La co-éducation intergénérationnelle :
Rendre complémentaires le monde réel et l’éducation traditionnelle.
Par Joël de Rosnay
Pour Educavox
L’éducation est au centre de toutes les stratégies de construction de l’avenir.
C’est un enjeu mondial, un des grands défis du troisième millénaire, un processus primordial de survie, d’adaptation et d’évolution de l’espèce humaine que l’homme va devoir conduire dans le respect des diversités et des libertés.
Sans éducation, il ne peut y avoir de participation consciente et responsable à la gouvernance des sociétés de demain. Sans information pertinente à la disposition de chaque acteur du changement, il ne peut y avoir de rétroaction sociétale efficace, et donc de participation libératrice.
Une connaissance émiettée conduit à une éducation fragmentée.

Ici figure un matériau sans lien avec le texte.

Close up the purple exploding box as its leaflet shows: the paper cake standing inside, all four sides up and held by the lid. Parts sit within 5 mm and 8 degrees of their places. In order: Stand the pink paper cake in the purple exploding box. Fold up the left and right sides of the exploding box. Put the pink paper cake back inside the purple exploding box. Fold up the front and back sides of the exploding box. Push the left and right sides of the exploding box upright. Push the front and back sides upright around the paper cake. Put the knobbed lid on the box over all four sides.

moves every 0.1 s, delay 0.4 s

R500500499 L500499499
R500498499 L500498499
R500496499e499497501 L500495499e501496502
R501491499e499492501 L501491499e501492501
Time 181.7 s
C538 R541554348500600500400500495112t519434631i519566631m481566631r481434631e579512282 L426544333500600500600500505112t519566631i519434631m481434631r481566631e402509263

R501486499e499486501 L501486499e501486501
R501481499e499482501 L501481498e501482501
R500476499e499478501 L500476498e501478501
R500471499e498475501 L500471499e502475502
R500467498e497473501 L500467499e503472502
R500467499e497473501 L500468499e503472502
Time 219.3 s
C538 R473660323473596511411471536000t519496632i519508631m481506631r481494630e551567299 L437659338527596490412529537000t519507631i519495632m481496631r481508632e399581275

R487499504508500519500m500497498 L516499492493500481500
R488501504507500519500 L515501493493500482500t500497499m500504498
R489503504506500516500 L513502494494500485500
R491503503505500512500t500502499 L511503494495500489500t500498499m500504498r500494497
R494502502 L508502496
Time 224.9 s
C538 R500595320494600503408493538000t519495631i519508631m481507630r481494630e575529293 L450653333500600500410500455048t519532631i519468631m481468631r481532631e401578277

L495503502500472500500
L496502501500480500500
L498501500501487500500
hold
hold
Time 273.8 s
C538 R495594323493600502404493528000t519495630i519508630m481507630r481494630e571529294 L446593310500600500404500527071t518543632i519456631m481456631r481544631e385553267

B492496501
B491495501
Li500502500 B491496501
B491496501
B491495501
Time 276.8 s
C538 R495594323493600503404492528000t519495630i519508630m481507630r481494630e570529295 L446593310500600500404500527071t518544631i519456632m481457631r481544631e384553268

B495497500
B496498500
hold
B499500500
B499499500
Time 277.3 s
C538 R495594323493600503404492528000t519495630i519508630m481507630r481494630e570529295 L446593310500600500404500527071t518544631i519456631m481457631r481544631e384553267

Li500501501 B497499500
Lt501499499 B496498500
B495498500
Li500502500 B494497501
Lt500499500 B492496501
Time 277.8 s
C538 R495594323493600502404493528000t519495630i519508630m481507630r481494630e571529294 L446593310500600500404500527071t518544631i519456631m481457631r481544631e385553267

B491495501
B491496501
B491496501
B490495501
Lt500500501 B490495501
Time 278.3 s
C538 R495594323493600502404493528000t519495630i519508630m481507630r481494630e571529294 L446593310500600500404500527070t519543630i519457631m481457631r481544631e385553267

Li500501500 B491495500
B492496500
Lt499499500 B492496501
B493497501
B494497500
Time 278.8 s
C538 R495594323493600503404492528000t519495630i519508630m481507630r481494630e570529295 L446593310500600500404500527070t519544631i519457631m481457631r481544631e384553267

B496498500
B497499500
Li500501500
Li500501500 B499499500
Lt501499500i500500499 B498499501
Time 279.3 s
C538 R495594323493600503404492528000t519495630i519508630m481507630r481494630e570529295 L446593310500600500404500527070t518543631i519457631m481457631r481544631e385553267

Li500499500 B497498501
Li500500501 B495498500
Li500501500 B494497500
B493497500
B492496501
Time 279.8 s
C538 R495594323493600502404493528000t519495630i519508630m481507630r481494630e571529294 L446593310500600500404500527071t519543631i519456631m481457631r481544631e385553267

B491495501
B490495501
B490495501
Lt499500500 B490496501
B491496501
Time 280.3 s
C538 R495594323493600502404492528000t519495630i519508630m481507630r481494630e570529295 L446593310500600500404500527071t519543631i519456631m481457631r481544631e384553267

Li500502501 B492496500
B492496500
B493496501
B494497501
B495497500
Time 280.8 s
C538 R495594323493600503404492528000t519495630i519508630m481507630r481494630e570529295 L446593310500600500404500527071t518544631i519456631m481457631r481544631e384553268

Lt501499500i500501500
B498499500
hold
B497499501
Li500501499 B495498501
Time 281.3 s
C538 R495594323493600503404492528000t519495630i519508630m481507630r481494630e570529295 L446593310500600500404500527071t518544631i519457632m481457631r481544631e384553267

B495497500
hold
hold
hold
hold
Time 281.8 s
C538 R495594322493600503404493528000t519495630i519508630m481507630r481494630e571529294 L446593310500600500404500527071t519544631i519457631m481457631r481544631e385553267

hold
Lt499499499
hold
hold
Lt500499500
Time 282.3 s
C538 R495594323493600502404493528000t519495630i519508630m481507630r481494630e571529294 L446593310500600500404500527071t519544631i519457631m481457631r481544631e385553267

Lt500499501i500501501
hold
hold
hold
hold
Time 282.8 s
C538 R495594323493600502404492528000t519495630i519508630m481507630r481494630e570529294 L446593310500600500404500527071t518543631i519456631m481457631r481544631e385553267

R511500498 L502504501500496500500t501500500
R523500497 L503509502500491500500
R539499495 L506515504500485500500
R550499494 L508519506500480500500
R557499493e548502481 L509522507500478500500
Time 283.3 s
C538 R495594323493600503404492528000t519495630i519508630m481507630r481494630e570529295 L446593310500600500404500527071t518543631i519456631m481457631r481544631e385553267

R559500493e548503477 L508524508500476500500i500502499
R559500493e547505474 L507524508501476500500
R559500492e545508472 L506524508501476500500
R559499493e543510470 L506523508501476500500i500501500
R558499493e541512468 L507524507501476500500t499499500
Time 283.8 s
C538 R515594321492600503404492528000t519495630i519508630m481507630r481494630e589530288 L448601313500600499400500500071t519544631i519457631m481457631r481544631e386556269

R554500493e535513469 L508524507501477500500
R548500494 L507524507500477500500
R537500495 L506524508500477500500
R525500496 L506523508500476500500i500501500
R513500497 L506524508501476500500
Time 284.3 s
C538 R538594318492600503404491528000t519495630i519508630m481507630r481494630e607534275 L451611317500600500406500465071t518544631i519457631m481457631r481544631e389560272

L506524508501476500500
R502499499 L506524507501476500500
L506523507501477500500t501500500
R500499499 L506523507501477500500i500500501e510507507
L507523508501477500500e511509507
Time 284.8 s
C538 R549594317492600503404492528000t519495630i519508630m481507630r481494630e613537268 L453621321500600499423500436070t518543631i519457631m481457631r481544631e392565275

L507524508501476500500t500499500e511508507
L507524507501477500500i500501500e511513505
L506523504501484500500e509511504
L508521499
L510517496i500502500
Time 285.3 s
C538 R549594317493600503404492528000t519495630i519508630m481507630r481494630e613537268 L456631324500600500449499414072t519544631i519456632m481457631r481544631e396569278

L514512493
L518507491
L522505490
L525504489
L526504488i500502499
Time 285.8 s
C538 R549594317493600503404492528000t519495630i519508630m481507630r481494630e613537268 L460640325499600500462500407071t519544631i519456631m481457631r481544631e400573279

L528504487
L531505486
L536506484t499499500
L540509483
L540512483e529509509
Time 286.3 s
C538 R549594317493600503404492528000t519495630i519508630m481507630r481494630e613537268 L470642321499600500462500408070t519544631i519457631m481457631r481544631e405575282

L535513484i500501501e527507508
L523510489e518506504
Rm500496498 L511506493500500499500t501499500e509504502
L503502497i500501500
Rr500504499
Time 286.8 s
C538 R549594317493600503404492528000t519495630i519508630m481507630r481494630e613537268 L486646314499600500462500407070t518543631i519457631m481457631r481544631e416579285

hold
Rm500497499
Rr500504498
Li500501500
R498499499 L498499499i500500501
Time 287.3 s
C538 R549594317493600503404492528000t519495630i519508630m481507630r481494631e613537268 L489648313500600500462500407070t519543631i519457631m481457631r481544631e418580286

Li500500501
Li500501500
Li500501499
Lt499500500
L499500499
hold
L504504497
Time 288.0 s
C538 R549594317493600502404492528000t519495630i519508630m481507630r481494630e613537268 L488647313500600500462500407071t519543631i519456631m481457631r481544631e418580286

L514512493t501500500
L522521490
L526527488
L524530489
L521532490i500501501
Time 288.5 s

Le traitement arbitraire du savoir en territoires distincts favorise un processus d’éducation taylorien. Le programme se déroule dans un temps limité, les matières à enseigner sont découpées en secteurs disjoints, leur transmission suit un rythme séquentiel et l’ensemble constitue des cycles validés par des examens. Le temps de l’éducation classique est linéaire, et cette forme d’éducation ne tient pas compte des densités différentes du temps, des respirations, des périodes de calme ou de plus grande intensité.
Le changement de paradigme que nous vivons (de l’analytique au systémique) appelle d’autres modes d’éducation.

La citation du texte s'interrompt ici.